6                     As part of their submissions, the respondents raised argumentative factual issues going to the truth and reliability of some of Mr McGlone’s assertions.  For example, they alleged that former employees of the applicant (who are intended witnesses for the respondents) tell a different story.  These allegations must await the substantive trial.  I have already discussed this subject in my earlier judgment.  Some attempt must be made to contain the discovery process; it would not be appropriate to investigate the competing factual assertions at this interlocutory level.
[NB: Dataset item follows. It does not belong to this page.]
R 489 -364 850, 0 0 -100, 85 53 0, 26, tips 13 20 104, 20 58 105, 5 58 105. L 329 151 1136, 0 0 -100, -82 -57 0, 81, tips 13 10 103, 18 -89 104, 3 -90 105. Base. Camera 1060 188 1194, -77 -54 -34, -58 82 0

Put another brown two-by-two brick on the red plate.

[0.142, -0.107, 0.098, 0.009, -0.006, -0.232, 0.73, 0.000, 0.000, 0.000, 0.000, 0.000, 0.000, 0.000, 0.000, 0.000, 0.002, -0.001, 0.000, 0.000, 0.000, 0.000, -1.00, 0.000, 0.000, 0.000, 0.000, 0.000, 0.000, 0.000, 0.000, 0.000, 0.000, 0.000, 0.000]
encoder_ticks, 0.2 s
7                     The orders that were made on 21 December 1999, and which have allegedly not been complied with by the applicant, were the following:

“The Court orders that:

1.    The applicant file and serve by 18 January 2000 a verified list of the following documents:

       (a)     …

       (b)     …

       (c)     …

       (d)     …

       (e)     …

       (f)      All computer print outs and particulars of all hard drive disks and floppy disks recording or evidencing any item added to the actual cost of production of each timber product sold or supplied by Timbersales during the period from 1 January 1994 to 30 December 1998; (“Additions to costs”)

       (g)     …

       (h)     All computer print outs, hard drive disks, floppy disks and documents evidencing or recording the cancellation, alteration or amendment of any order made by Cowells on Timbersales during the period from 1 January 1995 to 30 June 1995; (“Amendments to orders placed by Cowells”)
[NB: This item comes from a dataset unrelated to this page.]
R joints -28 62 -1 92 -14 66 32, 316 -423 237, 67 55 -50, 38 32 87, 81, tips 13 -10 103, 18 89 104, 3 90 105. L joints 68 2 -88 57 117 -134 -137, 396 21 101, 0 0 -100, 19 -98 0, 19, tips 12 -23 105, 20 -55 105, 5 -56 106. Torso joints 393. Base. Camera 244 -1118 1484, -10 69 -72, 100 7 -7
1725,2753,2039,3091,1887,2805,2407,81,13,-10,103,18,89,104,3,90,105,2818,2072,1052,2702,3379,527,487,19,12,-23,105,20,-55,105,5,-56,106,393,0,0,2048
       (i)      All order books, computer print outs, hard drive disks, floppy disks and documents recording or evidencing the orders for timber placed by Cowells with Timbersales during the period 1 January 1995 to 30 June 1995; (“Orders placed by Cowells”)

       (j)      … .”

“Addition to Costs” – par 1(f) of the Order dated 21 December 1999

8                     Initially, the order that was sought against the applicant was that it give particular discovery of:

“All documents entitled ‘Direct Marketing Component’ (including documents by any similar name or abbreviation), computer print outs, hard drive disks or floppy disks recording or evidencing any item added to the actual cost of production of each timber product sold or supplied by Timbersales during the period from 1 January 1994 to 30 December 1998.”

9                     In my December judgment, I concluded that Mr McGlone’s answer in his June affidavit was inadequate.  I said that his answer was limited in its content to the “Direct Marketing Component” and that it made no reference to computer print outs, hard drive disks or floppy disks.  As a consequence, I made the order for discovery that appears in par 1(f) of the orders of 21 December 1999, and in par 2(f) there was an order for the production of copies of any material that was discovered pursuant to the order in par 1(f).
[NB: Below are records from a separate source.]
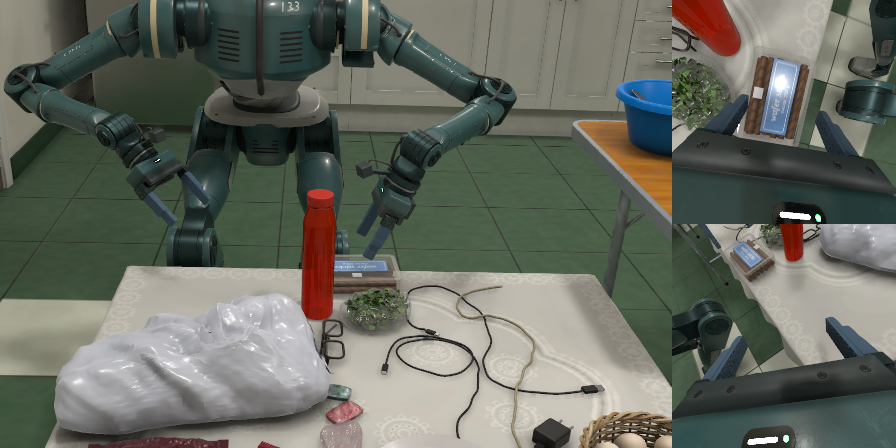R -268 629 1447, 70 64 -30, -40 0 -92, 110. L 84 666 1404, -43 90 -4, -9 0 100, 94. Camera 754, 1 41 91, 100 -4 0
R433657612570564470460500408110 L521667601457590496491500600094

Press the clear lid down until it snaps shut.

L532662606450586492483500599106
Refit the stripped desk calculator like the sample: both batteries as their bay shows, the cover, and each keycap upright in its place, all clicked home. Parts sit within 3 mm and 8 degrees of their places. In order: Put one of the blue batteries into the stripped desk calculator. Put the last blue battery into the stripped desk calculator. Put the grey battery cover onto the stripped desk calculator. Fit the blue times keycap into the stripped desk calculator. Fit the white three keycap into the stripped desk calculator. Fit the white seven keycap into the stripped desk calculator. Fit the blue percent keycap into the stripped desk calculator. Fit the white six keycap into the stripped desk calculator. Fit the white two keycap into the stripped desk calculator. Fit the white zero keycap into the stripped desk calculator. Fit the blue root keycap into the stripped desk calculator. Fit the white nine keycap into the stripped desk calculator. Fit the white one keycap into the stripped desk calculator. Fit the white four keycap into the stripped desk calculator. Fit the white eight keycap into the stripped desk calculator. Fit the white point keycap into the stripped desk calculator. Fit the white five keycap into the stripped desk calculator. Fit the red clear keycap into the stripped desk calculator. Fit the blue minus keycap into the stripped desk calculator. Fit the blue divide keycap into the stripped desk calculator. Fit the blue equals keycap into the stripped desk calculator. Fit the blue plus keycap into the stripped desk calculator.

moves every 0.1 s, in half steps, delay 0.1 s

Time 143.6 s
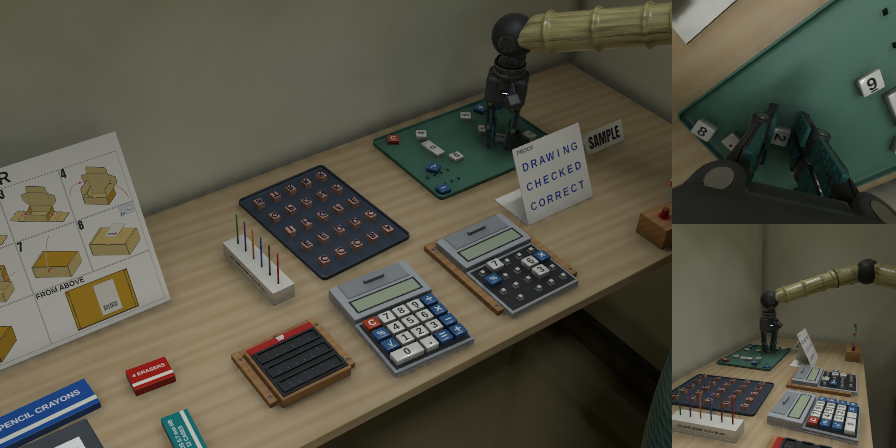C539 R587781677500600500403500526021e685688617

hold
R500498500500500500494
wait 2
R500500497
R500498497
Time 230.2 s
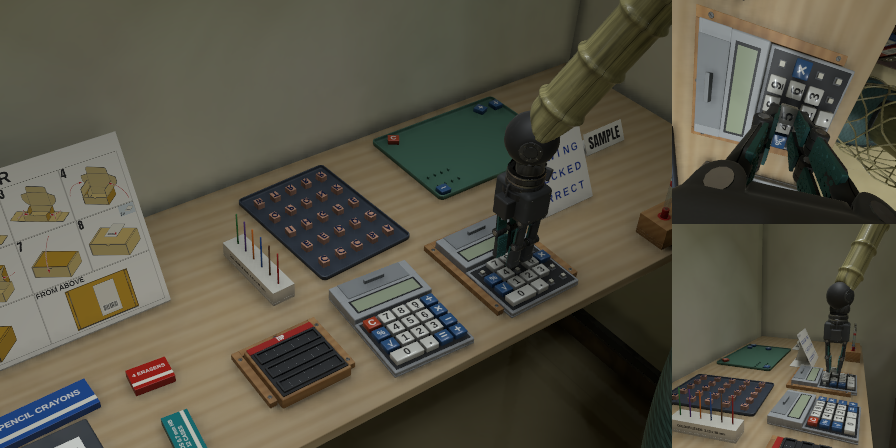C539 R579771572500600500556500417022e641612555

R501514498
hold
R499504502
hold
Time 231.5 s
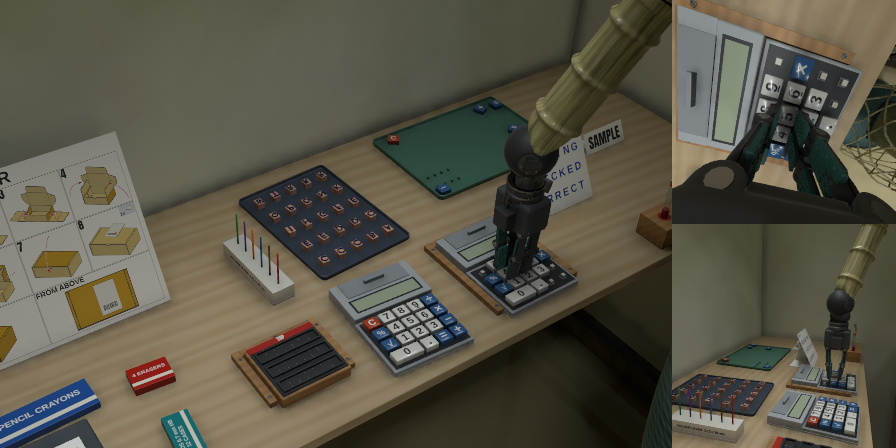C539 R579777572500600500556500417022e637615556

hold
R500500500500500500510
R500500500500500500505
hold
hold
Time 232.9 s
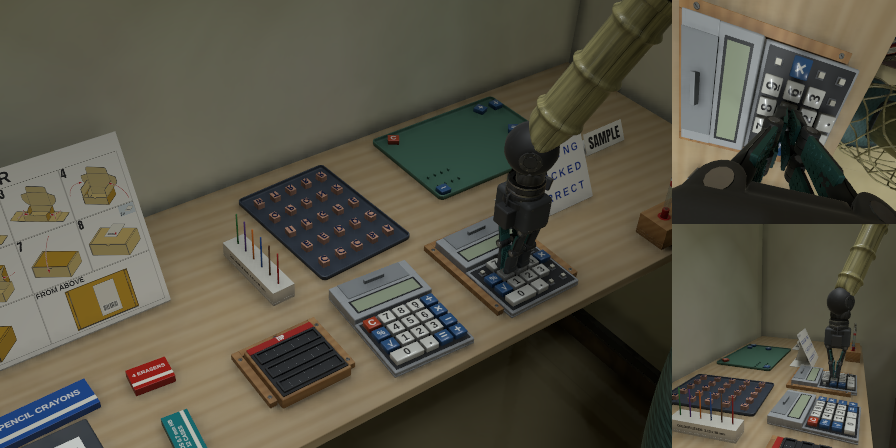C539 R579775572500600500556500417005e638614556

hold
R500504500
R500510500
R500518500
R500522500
10                  In the present application, the applicant has contended that Mr McGlone has substantially complied with the order of the Court by addressing this subject in his January affidavit.  He deposed as follows:

 “16.1I have no documentation on the “Direct Marketing Component” (“DMC”) or its application but offer the following as my understanding of the objective and the effect of its implementation:-

16.1     Auspine sawmills were to be cost (or profit) centres – depending on definition;

16.2     The Manufacturing cost (as determined by activity based costing) plus freight and plus/minus the DMC in effect became the Selling price of items from the mills to Timbersales branches.  In many cases the DMC was a negative and this “cost” would be borne by the Timbersales branch;

16.3     There was no relationship between the selling price by Timbersales (which, of necessity, had to be at a market rate) and the “ex-mill” cost including DMC.  The selling prices determined by all states within Timbersales were and still are determined by the market forces in play at any time;

16.4     Whether a DMC amount was recorded against a Timbersales site was immaterial to the operation of Timbersales.  The only measure that was of use to Auspine was the overall margin between the cost of production plus freight and the selling price to a customer;

16.5     The DMC was only an internal reporting mechanism devised to measure the effectiveness and profitability or product distributing to various states;

16.6     The use of DMC was discontinued in 1997 as it was considered counter productive and not well understood by various levels of employees.”

 

Understandably, this explanation did not satisfy the respondents.  It made no mention, for example, of the existence or non-existence of computer print outs, hard drive disks or floppy disks.  The respondents’ solicitors, in their letter of 26 April 2000, wrote to the applicant’s solicitors in these terms:

“By their express terms, it was abundantly clear that orders 1(f) and 2(f) were not limited to documents relating to the Direct Marketing Component or its application, but included all computer printouts or particulars of all hard drive and floppy disks recording or evidencing any item added to the actual cost of production of each timber product sold or supplied by Timbersales during the specified period.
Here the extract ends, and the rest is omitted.